蔚小楼和悦翩翩同时想到巫漫雪还在原地,急忙折身,一人抓起她的一只手,拖着腿软的巫漫雪狂奔。
「翩翩,妳回头看看那只巨猫有没有追上来好不好?」蔚小楼同悦翩翩打着商量。
「要看妳自己看。」己所不欲,勿施于人。她可是很害怕哩。
「妳不想知道那只大猫咪距离我们有多远吗?」
「那……要看一起看。」
「好。」
「一、二、三──」
两人脚下速度不变,同时回头。
呃,放心了。这只狮子平时一定缺少锻炼,此时正在她们身后慢慢走。
「啊──小心……」
砰──
伴随着巨响,蔚小楼和悦翩翩同时和墙壁来个全身性的亲密接触。
「墙壁。」巫漫雪缩缩脖子小声说出她刚才还没来得及说完的话。
「咳咳咳,雪儿甜心,我知道了。」悦翩翩揉着胸口苦笑着坐起来,这么一撞真被撞成「扁扁」啦。
「老天,不等被狮子吃掉,就已经先被撞死了。」蔚小楼摸摸脸蛋。
对了,她刚才说什么?
老虎?不对,不对,是狮子。
狮子?
「啊──」三人并肩贴在墙上齐声尖叫,吓得狮子一哆嗦,倒退半步。
「宝贝,上。帮我抓花她们的脸。」沈嬷嬷走过来拍拍狮子的头。
「喵──」狮子乖巧的点点硕大的头颅,后退几步进行助跑。
完了。三人抱头哀叹,已经不抱任何希望。
狮子小跑几步后纵身一跃,就算咬不死她们也能凭吨位压死她们。
砰──
这回撞墙的换成狮子,牠撞在距离三人半米处,一堵无形的墙上,然后反弹回去,由于体形较为圆润,牠在地上不停滚呀滚的,直至撞上对面的墙才停下来。
「喵呜──喵呜──」牠蜷缩在墙角发出低低的哀鸣。
蔚小楼三人用袖子擦掉额上的冷汗,长舒一口气后瘫坐在地上。
呼,总算捡回一条小命。
「是谁设的结界?」沈嬷嬷环顾四周,不太确定的问。
是谁设的结界?
空旷阒静的大殿回荡着闷闷的回音,还有众人粗重的喘息声。
沈嬷嬷恶狠狠的瞪着结界中的三人,「在天亮前把这里打扫干净,否则……」沈嬷嬷一时也想不出要怎么对付她们,只好以冷笑带过。
「喵呜──」狮子温驯的跟在主人身后离去。
「我……我们还是擦地吧。」见沈嬷嬷扬长而去,巫漫雪挣扎着想从地上爬起,两条腿却软趴趴地不听使唤。

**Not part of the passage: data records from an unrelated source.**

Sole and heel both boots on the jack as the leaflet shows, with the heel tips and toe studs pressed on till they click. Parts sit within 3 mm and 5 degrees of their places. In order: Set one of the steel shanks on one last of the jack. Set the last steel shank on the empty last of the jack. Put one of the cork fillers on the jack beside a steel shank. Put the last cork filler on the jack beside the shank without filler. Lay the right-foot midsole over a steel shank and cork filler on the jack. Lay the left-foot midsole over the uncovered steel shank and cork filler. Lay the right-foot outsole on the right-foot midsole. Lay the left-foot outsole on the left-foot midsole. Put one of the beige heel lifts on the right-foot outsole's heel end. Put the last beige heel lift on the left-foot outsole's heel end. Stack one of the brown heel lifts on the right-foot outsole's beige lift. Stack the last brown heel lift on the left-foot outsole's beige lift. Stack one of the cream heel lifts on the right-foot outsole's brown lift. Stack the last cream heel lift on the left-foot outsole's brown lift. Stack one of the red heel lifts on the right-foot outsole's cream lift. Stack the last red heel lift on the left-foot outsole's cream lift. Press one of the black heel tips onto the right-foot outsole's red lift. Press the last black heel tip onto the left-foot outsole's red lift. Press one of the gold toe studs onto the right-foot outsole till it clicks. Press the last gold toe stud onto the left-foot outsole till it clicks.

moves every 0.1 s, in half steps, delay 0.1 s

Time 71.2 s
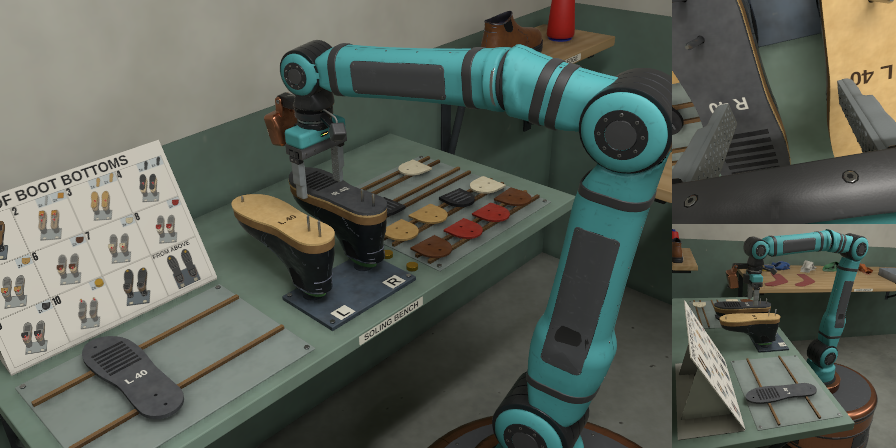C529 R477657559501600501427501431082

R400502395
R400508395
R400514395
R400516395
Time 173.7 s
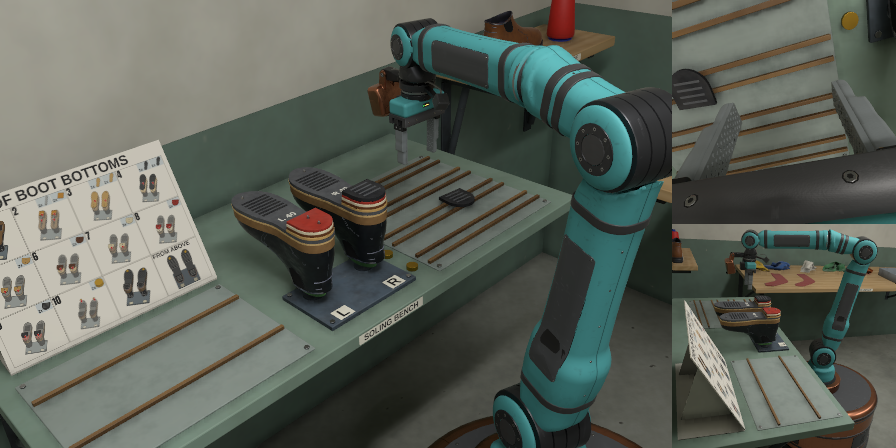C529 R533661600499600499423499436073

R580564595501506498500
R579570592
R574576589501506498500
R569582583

「尊敬的恩公,你还在吗?」蔚小楼转转眼珠子,迎头笑问。
「不用谢。」正准备离去的巫玮风压低声音道。
但当他听到蔚小楼跟他说话时,隐身的他差点自梁柱上掉下来。
「麻烦帮忙收拾一下,拜拜。」三人相互搀扶着站起来,跨坐上一支加长型的飞天扫帚后,摇摇晃晃地飞进夜色里。
「好……好的。」他一时反应不过来。
还从来没有见过这样的受助者,他忍不住多看了一眼那名栗色卷发的女子。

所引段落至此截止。